During inelastic scattering, energy is transferred to the electrons surrounding the atoms and the kinetic energy of the energetic electron involved decreases. A single inelastic event can transfer a various amount of energy from the beam electron ranging from a fraction to many keV. The main processes include phonon excitation, plasmon excitation, secondary electron excitation, continuum X-ray generation, and ionization of inner shells. In all processes of inelastic scattering, energy is lost, though different processes lose energy at varying rates.
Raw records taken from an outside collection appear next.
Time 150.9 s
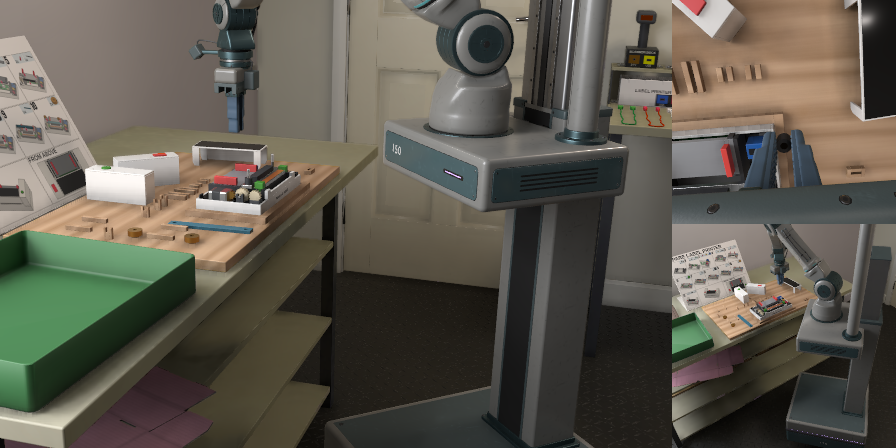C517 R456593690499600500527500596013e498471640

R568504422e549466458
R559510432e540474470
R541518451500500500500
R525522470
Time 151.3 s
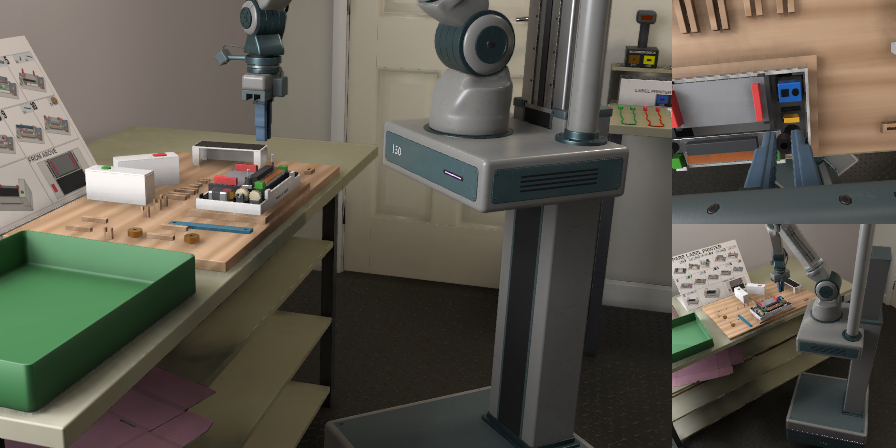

During utilization, a good vacuum level inside the column must always be insured for several reasons. If the sample is in a gas filled environment, an electron beam cannot be generated or maintained because of a high instability in the beam. Gases could react with the electron source, causing it to burn out, or could produce random discharges and lead to instability in the beam. The transmission of the beam through the electron optic column would be also hindered by the presence of other molecules. These molecules, which could come from the sample or the microscope itself, could form compounds and condense on the sample. This would lower the contrast and obscure details in the image.

The spatial resolution of the SEM depends on the size of the electron spot, which in turn depends on both the wavelength of the electrons and the electron-optical system which produces the scanning beam. The resolution is also limited by the size of the interaction volume, or the extent to which the material interacts with the electron beam. The spot size and the interaction volume are both large compared to the distances between atoms, so the resolution of the SEM is not high enough to image individual atoms, as it is possible in the shorter wavelength (i.e. higher energy) transmission electron microscope. The SEM has compensating advantages, though, including the ability to image a comparatively large area of the specimen, the ability to image bulk materials (not just thin films or foils) and the variety of analytical modes available for measuring the composition and properties of the specimen. Depending on the instrument, the resolution can fall somewhere between less than 1 nm and 20 nm.

The world's highest SEM resolution is obtained by the Hitachi S-5500. Resolution is 0.4 nm at 30kV and 1.6 nm at 1kV. In general, SEM images are easier to interpret than TEM images.